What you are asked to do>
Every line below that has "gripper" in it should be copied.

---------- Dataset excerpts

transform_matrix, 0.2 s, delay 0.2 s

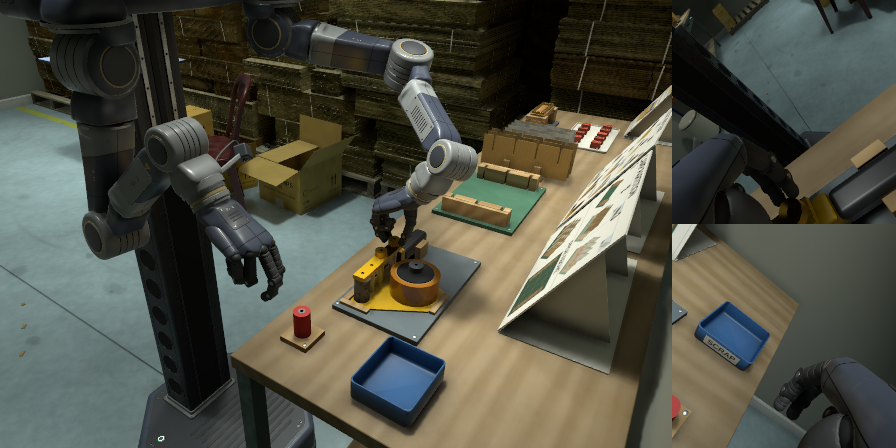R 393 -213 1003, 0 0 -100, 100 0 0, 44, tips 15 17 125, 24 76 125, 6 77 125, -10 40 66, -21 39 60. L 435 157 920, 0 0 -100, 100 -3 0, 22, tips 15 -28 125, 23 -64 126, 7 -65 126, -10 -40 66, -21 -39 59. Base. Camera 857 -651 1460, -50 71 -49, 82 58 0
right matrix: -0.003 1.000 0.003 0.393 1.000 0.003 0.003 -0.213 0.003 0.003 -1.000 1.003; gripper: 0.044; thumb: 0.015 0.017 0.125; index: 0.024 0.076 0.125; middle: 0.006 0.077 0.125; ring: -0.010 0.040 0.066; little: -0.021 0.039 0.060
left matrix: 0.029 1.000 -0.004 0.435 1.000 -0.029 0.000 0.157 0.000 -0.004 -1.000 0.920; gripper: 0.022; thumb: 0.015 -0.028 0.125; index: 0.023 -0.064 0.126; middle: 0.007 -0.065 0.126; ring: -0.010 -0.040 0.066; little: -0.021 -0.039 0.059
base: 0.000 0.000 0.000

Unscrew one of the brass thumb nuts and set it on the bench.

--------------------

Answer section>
right matrix: -0.003 1.000 0.003 0.393 1.000 0.003 0.003 -0.213 0.003 0.003 -1.000 1.003; gripper: 0.044; thumb: 0.015 0.017 0.125; index: 0.024 0.076 0.125; middle: 0.006 0.077 0.125; ring: -0.010 0.040 0.066; little: -0.021 0.039 0.060
left matrix: 0.029 1.000 -0.004 0.435 1.000 -0.029 0.000 0.157 0.000 -0.004 -1.000 0.920; gripper: 0.022; thumb: 0.015 -0.028 0.125; index: 0.023 -0.064 0.126; middle: 0.007 -0.065 0.126; ring: -0.010 -0.040 0.066; little: -0.021 -0.039 0.059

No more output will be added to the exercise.